Sabato (3) il Vaticano ha criticato una scena controversa avvenuta durante la cerimonia di apertura della Giochi olimpici di Parigi, tenutasi il 26 luglio, per “un reato commesso contro molti cristiani e credenti di altre religioni”.
Pur non specificando le scene, il comunicato si riferisce ad una riproduzione del dipinto “L'Ultima Cena”, di Leonardo Da Vinci, “rappresentato” da drag queen, una modella trans e il cantante quasi nudo Philippe Katerine, con alcuni attributi di Dioniso, il dio greco del vino e della festa.
Lo spettacolo ha avuto luogo durante la sfilata delle delegazioni sportive, che ha visto la partecipazione di 85 barche, numerosi dipinti artistici e presentazioni di artisti provenienti da tutto il mondo, in una cerimonia senza precedenti all'esterno di uno stadio olimpico.
“La Santa Sede è addolorata per alcune scene della cerimonia di apertura dei Giochi Olimpici di Parigi e non può che unirsi alle voci che si sono levate in questi giorni che deplorano l'offesa commessa contro numerosi cristiani e credenti di altre religioni”, si legge nel comunicato.

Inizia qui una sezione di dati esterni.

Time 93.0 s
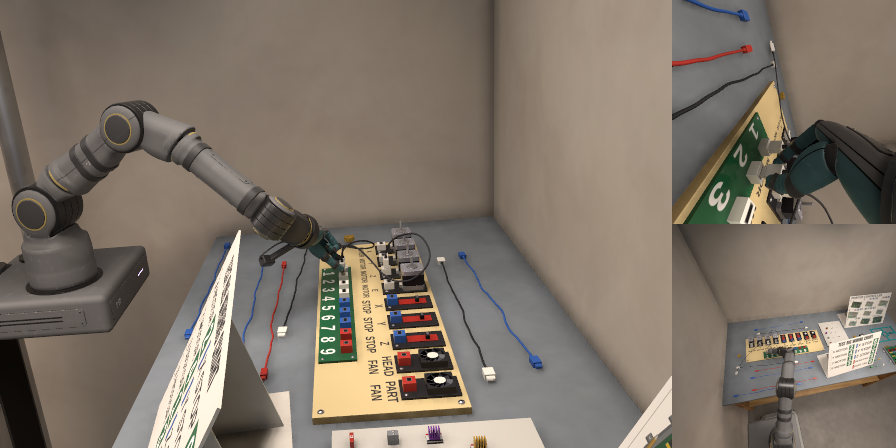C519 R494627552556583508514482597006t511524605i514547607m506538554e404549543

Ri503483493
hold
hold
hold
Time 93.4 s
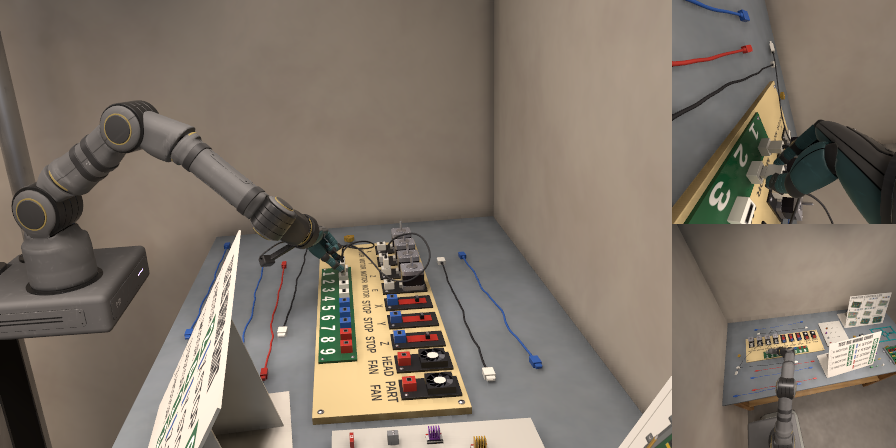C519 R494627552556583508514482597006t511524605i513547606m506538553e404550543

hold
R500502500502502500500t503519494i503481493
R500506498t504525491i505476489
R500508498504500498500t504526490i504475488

Secondo il Vaticano, “non dovrebbero esserci allusioni che ridicolizzino le convinzioni religiose di molte persone in un evento prestigioso, dove il mondo intero si riunisce attorno a valori comuni”. La nota si conclude sottolineando che “la libertà di espressione, che ovviamente non viene messa in discussione, trova il suo limite nel rispetto degli altri”.

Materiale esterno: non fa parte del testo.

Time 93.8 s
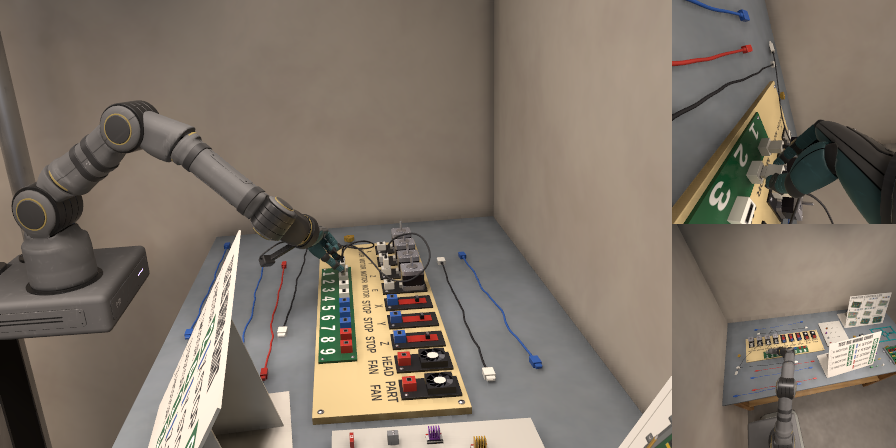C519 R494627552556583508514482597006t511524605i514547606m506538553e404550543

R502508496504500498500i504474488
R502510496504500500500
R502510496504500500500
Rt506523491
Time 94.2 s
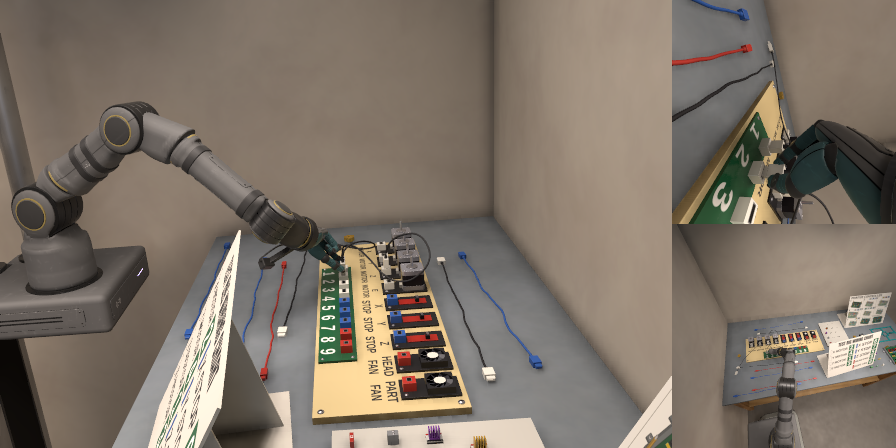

In mezzo alle polemiche, il Comitato Olimpico Internazionale (CIO) si era già espresso dichiarando che l'apertura non era intesa a mancare di rispetto ai gruppi religiosi. Inoltre, i responsabili dell'evento sostenevano che la scena fosse una rappresentazione di a festa pagana legati agli dei dell'Olimpo. (Con informazioni Ansa)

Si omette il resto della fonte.